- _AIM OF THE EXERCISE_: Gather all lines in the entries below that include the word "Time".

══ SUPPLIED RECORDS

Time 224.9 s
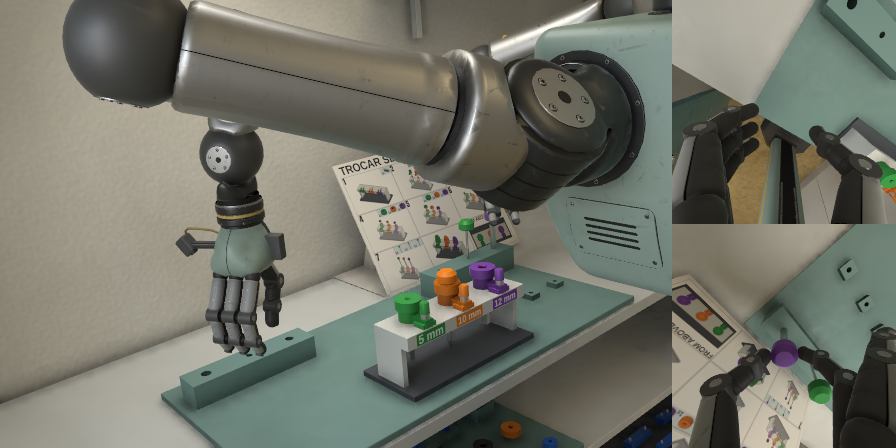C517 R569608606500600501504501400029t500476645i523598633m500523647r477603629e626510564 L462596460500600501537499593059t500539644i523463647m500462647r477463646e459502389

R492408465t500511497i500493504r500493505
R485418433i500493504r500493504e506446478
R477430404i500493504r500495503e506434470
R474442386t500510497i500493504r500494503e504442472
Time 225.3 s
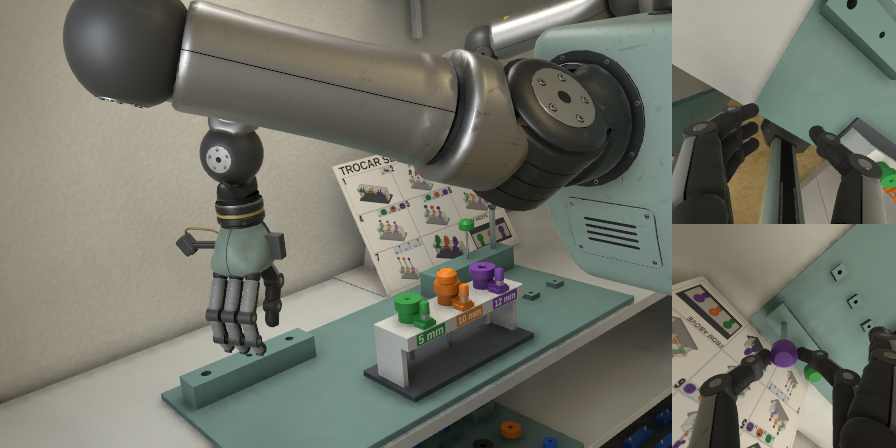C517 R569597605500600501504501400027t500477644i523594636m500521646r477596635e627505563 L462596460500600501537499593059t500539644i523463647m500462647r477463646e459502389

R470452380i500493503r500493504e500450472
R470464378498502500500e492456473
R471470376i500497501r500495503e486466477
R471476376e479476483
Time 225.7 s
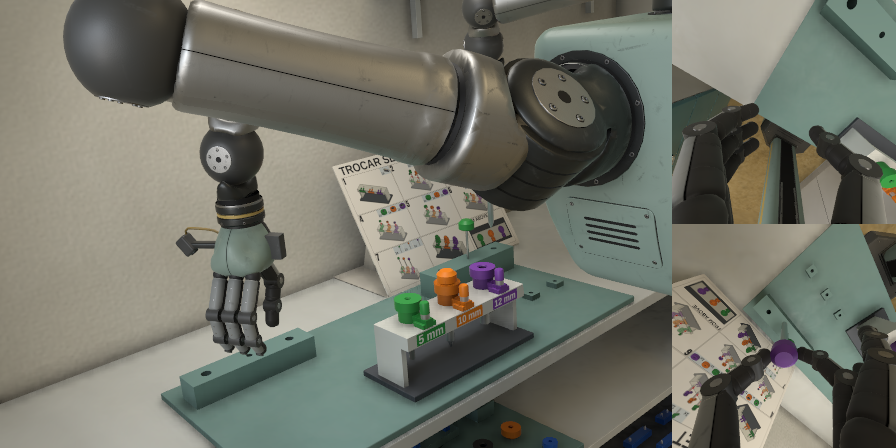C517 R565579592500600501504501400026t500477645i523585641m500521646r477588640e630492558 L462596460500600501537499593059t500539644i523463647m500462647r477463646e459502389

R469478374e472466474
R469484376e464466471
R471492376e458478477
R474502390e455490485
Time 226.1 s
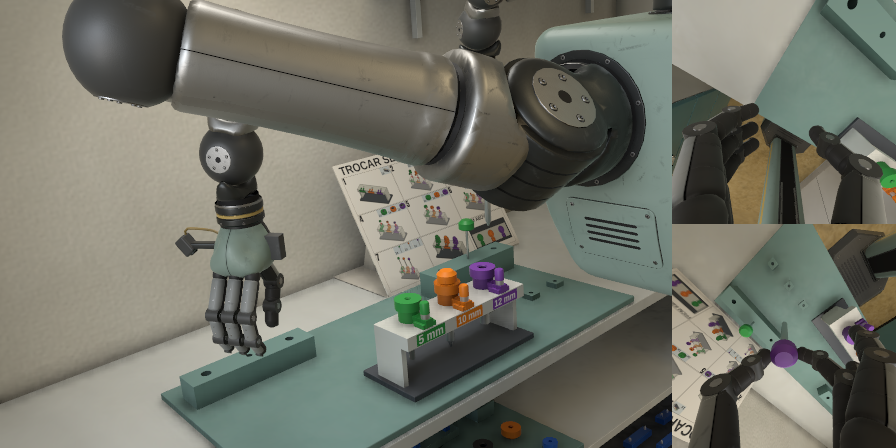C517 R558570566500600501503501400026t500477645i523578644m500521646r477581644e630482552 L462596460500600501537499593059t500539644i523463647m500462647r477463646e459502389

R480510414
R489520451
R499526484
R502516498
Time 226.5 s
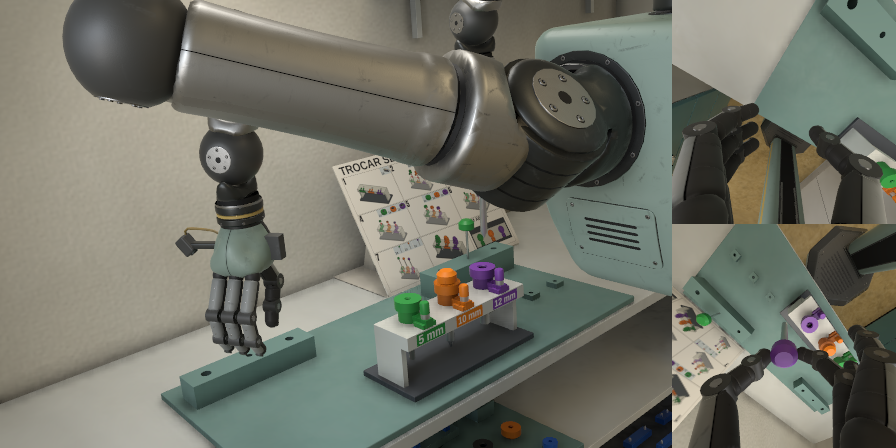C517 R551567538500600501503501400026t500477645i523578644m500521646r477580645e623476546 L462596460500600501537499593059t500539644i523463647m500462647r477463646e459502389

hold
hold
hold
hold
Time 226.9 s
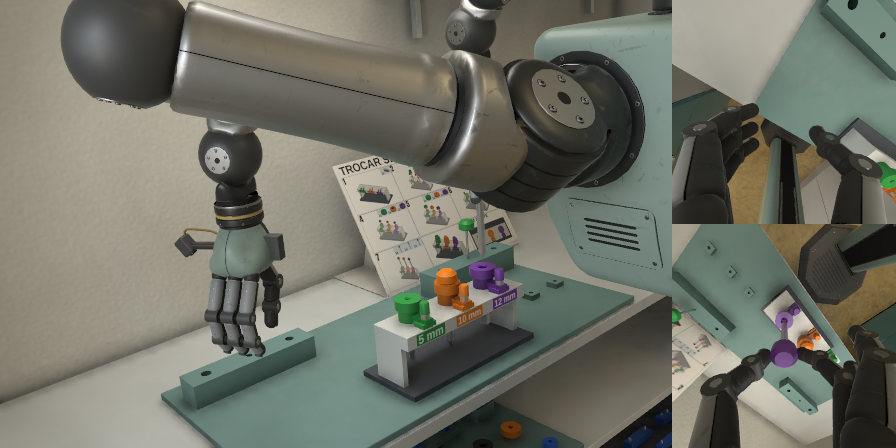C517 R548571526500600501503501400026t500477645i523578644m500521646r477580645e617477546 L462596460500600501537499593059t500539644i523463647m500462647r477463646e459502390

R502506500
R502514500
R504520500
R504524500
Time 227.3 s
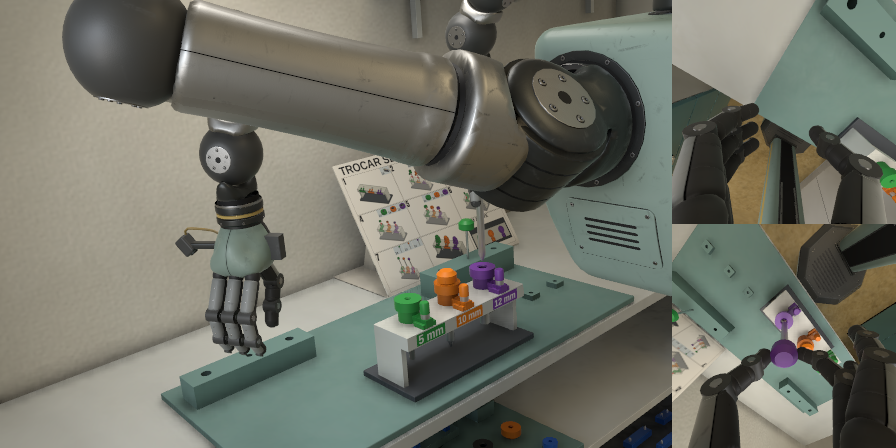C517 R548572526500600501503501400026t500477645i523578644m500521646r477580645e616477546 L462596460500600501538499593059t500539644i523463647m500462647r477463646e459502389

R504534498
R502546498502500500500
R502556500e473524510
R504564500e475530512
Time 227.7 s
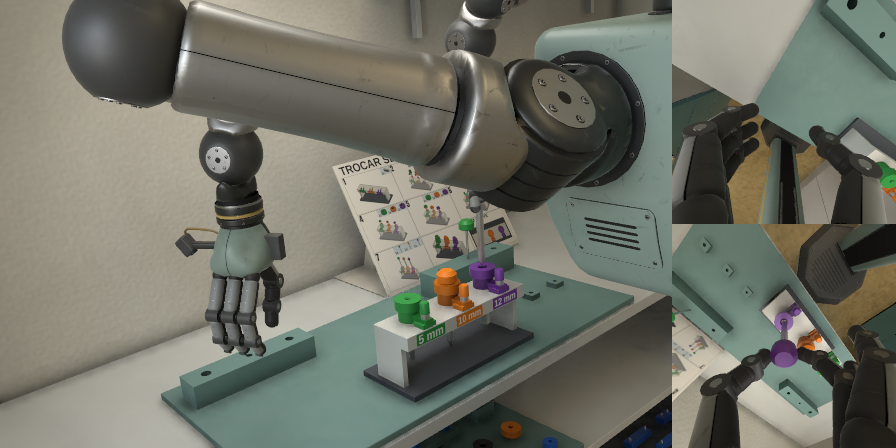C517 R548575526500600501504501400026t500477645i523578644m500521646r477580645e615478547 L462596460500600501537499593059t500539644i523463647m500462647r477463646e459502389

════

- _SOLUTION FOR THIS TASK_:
Time 224.9 s
Time 225.3 s
Time 225.7 s
Time 226.1 s
Time 226.5 s
Time 226.9 s
Time 227.3 s
Time 227.7 s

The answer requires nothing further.